American singer (1952–2024)

Paul Taylor "Watty" Watson (March 16, 1952 – November 20, 2024) was an American cornetist, guitarist, trumpet player, singer, composer, and songwriter who lived in Richmond, Virginia.

== Life and career ==
Watson was born in Monkey's Eyebrow, Kentucky on March 16, 1952. He is best known for his work with Orthotonics, FSK, Sparklehorse, and Patrick Phelan.

From 2007 onward he worked frequently in New York and Europe with the band And The Wiremen, and his principal collaborator in that band, composer Lynn Wright.

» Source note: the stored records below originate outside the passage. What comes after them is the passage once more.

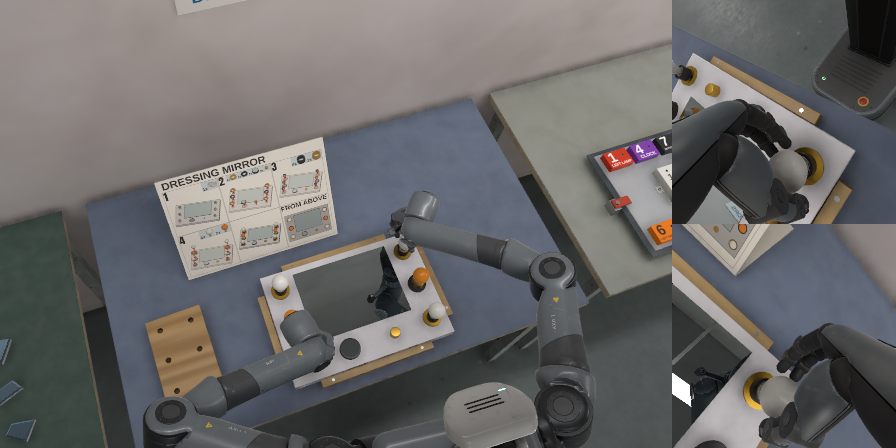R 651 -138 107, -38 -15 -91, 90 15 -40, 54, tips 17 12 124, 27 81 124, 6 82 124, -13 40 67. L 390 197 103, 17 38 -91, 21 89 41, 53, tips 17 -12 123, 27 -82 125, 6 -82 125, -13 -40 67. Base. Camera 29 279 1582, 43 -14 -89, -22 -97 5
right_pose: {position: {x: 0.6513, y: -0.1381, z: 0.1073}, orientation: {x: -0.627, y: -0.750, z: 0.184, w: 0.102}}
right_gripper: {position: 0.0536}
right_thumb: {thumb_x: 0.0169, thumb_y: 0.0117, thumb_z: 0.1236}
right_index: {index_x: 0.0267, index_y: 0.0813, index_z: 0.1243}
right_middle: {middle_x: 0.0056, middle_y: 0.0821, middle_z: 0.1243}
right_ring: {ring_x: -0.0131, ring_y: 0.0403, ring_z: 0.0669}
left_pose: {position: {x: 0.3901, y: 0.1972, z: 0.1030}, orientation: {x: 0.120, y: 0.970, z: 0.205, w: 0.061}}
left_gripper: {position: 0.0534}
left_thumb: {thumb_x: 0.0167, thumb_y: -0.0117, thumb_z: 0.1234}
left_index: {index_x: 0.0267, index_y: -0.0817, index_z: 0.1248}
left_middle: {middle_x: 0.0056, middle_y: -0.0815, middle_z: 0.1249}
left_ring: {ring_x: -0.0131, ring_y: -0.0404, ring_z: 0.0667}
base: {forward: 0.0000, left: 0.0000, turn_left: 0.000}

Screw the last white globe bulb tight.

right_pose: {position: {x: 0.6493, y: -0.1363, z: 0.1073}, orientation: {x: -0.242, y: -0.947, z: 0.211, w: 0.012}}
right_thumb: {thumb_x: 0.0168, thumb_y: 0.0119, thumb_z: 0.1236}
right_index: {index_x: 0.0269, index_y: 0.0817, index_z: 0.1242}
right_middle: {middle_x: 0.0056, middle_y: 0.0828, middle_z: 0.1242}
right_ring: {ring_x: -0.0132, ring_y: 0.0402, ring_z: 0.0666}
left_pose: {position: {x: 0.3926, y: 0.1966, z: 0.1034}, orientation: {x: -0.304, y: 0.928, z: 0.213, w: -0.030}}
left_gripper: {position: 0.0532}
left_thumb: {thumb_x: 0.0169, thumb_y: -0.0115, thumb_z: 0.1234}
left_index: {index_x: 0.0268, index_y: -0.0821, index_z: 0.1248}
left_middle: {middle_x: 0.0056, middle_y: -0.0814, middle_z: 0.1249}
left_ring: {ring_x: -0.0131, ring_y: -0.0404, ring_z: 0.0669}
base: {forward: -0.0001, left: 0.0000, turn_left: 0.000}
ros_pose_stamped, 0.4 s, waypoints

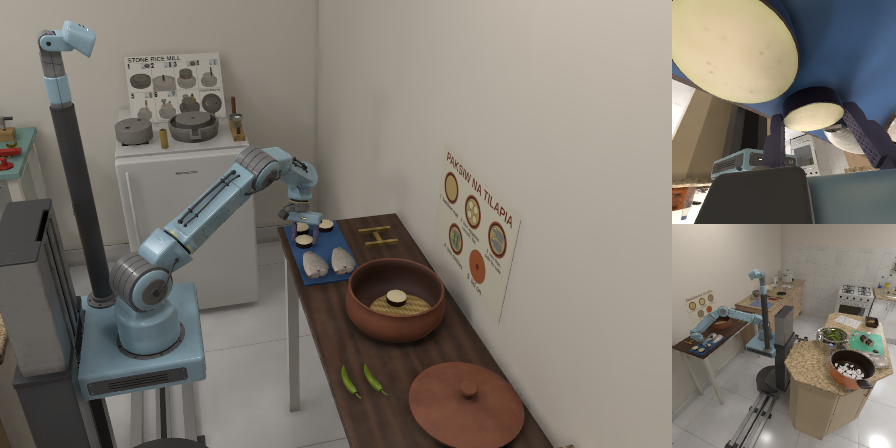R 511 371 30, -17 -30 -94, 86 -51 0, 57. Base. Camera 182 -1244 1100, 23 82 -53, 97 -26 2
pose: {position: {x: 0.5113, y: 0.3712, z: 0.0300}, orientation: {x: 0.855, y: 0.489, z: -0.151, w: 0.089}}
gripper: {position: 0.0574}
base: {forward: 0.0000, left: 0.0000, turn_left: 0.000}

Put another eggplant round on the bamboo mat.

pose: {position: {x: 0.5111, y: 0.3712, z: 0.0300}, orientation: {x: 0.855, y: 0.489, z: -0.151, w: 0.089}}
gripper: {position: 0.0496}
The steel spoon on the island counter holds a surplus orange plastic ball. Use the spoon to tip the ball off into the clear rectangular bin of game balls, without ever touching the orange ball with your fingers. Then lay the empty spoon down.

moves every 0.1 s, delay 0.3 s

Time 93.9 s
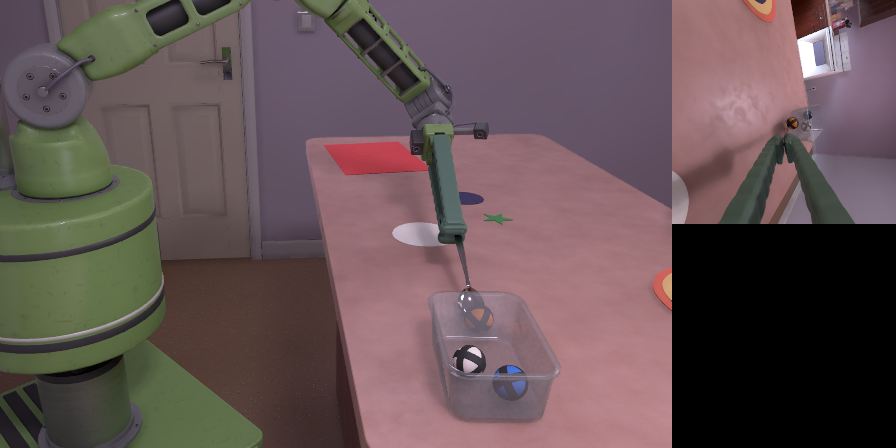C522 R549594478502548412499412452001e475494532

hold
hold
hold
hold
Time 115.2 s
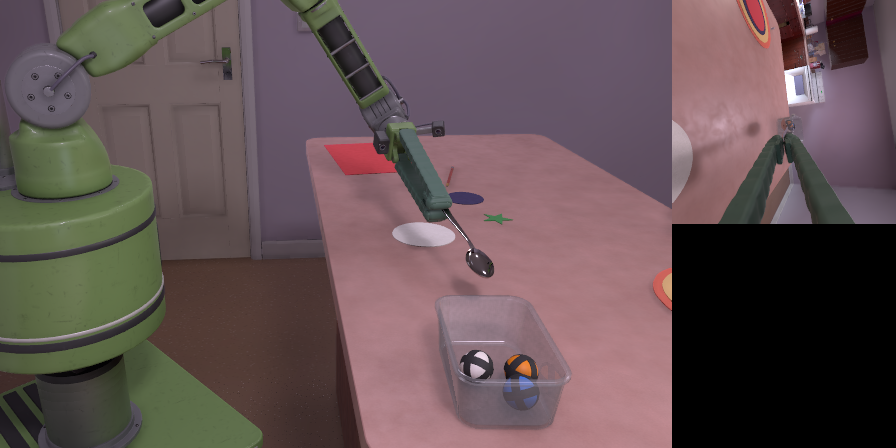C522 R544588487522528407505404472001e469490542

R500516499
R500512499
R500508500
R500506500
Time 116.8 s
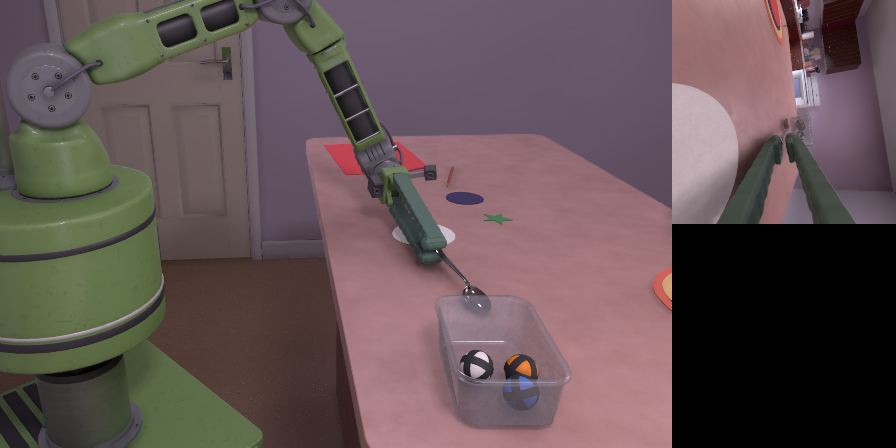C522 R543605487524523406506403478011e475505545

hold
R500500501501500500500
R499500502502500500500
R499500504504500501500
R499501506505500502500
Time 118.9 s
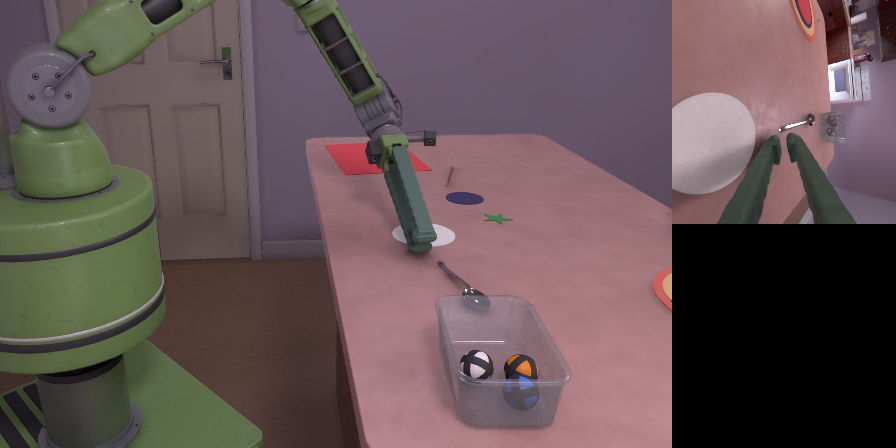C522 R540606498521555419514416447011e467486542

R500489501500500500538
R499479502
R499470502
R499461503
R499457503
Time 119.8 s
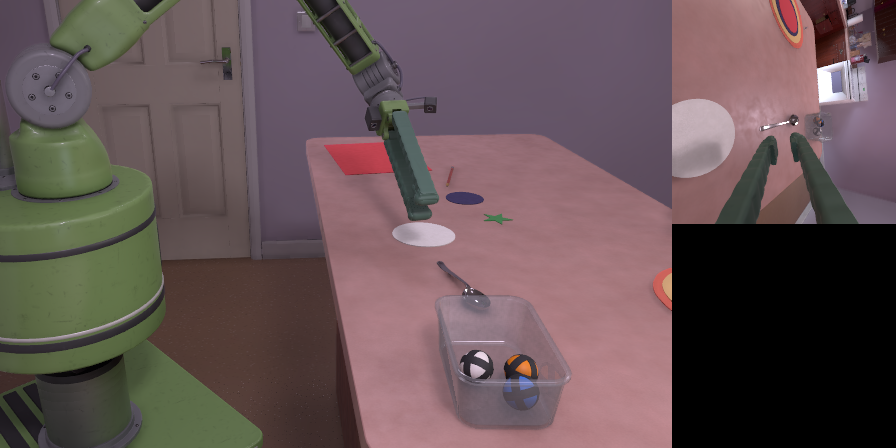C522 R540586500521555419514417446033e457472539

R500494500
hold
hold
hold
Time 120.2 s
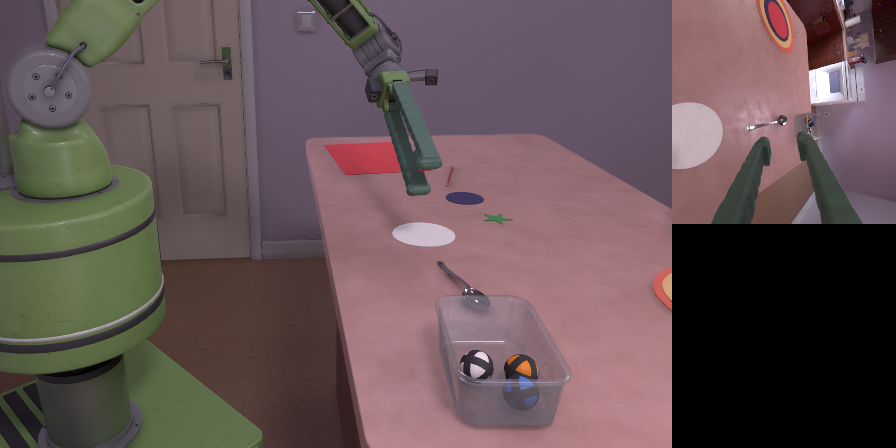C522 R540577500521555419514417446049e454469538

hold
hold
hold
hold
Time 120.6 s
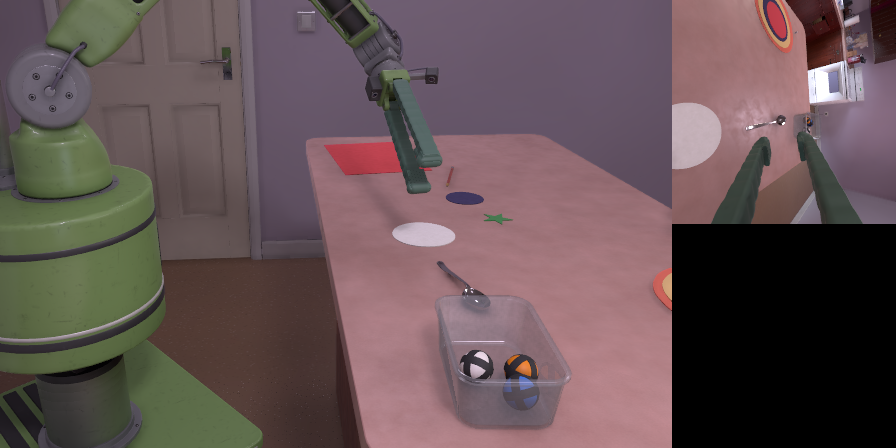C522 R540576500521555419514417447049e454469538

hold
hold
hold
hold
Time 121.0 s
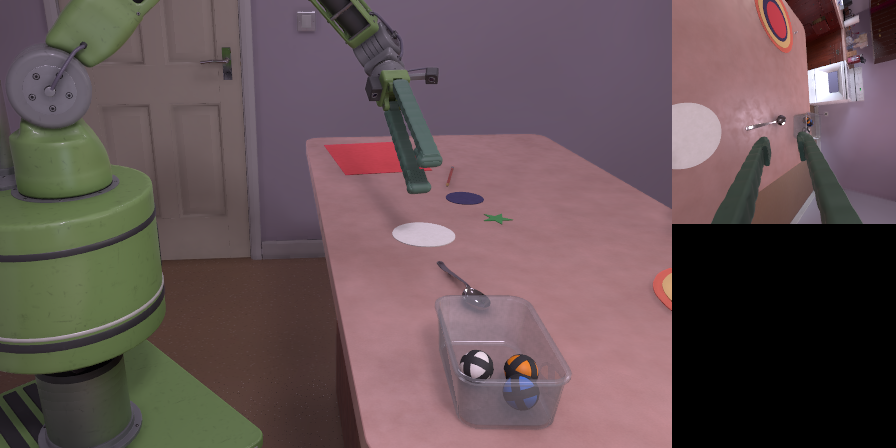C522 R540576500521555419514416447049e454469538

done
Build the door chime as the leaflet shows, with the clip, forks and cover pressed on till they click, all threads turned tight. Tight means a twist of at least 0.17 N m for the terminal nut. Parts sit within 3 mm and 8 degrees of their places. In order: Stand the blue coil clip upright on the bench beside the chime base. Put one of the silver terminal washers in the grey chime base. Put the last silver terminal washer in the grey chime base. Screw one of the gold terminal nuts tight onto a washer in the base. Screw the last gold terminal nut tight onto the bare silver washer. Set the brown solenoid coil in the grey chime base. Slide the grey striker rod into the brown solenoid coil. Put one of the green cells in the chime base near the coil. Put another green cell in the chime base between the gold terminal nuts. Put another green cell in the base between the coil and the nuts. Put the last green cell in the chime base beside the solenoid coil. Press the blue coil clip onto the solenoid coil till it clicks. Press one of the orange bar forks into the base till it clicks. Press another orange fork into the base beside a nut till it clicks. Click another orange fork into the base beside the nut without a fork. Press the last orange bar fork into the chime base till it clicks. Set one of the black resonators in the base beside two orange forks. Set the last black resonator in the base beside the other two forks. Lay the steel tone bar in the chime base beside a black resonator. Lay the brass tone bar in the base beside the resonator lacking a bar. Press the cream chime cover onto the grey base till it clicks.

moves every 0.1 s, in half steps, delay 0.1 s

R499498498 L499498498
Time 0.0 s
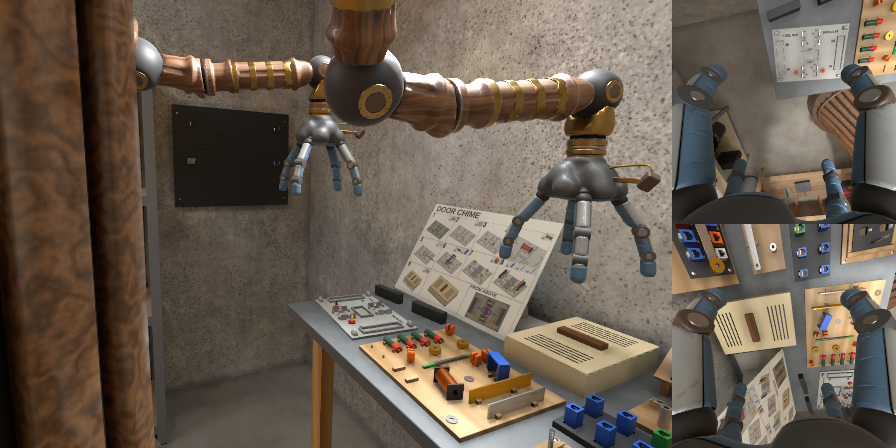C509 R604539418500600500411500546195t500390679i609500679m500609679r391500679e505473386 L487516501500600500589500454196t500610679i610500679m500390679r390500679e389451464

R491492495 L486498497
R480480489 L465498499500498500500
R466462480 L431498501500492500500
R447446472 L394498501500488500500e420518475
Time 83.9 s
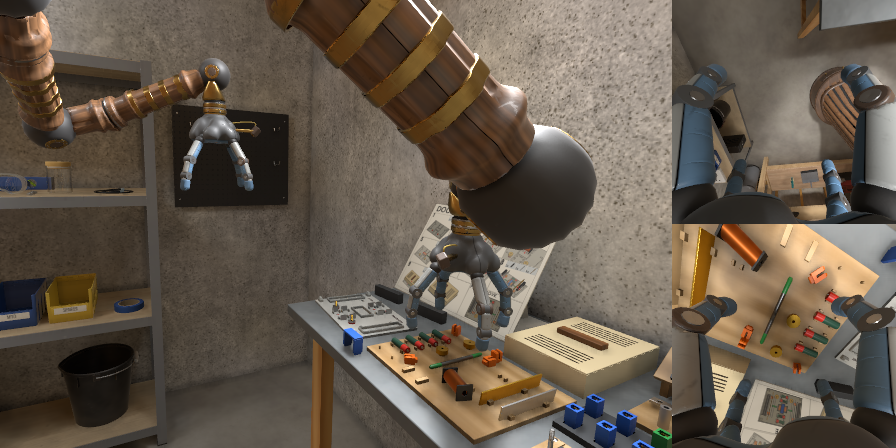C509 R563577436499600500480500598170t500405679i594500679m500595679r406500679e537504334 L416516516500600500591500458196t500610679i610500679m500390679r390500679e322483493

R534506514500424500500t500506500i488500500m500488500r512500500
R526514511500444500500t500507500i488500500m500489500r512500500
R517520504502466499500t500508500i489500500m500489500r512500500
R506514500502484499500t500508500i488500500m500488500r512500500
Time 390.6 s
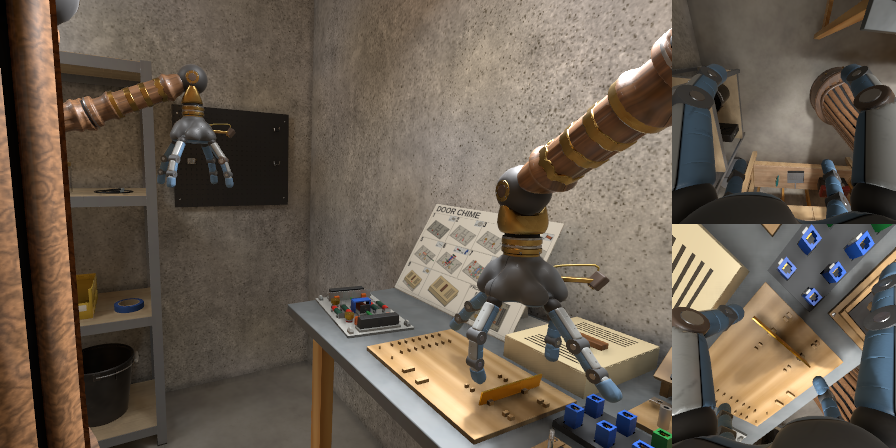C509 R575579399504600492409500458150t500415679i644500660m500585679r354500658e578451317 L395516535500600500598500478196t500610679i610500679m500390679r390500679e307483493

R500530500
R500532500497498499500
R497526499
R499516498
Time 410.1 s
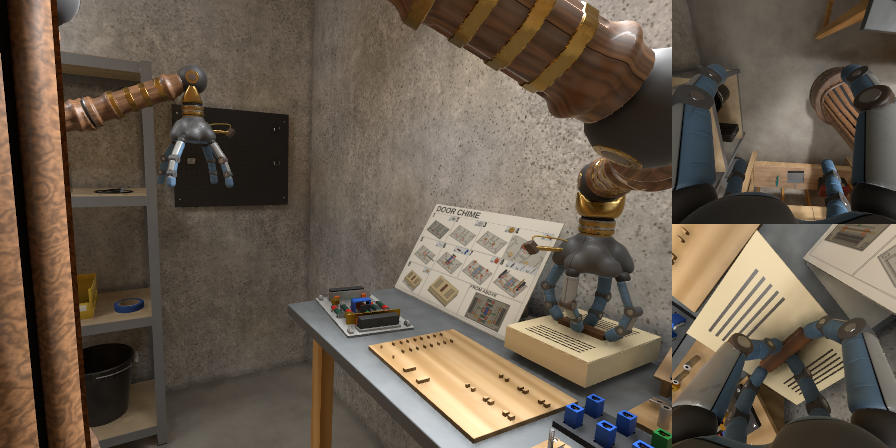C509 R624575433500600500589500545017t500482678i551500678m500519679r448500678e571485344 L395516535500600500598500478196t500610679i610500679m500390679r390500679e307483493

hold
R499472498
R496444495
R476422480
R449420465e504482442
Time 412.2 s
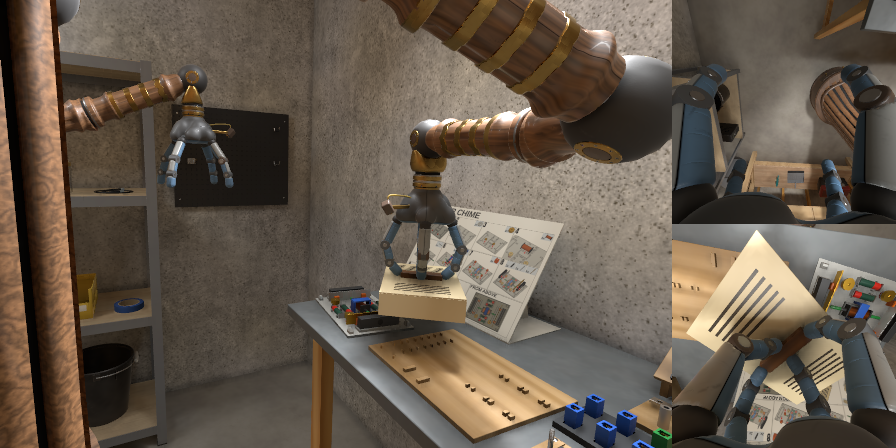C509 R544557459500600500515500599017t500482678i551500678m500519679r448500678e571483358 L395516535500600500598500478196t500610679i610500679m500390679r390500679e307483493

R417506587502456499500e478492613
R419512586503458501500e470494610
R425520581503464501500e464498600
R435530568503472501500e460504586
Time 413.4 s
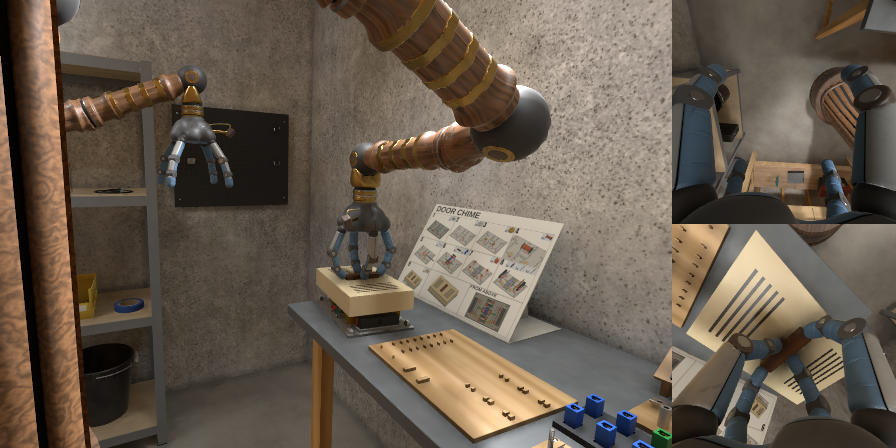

With Wright, he also worked regularly with the New York-based choreographer Rachel Cohen, and a wide range of improvisors and songwriters, including Pere Ubu's Tony Maimone, poet Pete Simonelli, violinist Simon Goff, singer Little Annie and her music director Paul Wallfisch, and experimental German vocalist Christiane Hommelsheim.

In 2014, he released a solo record My Secret Effect.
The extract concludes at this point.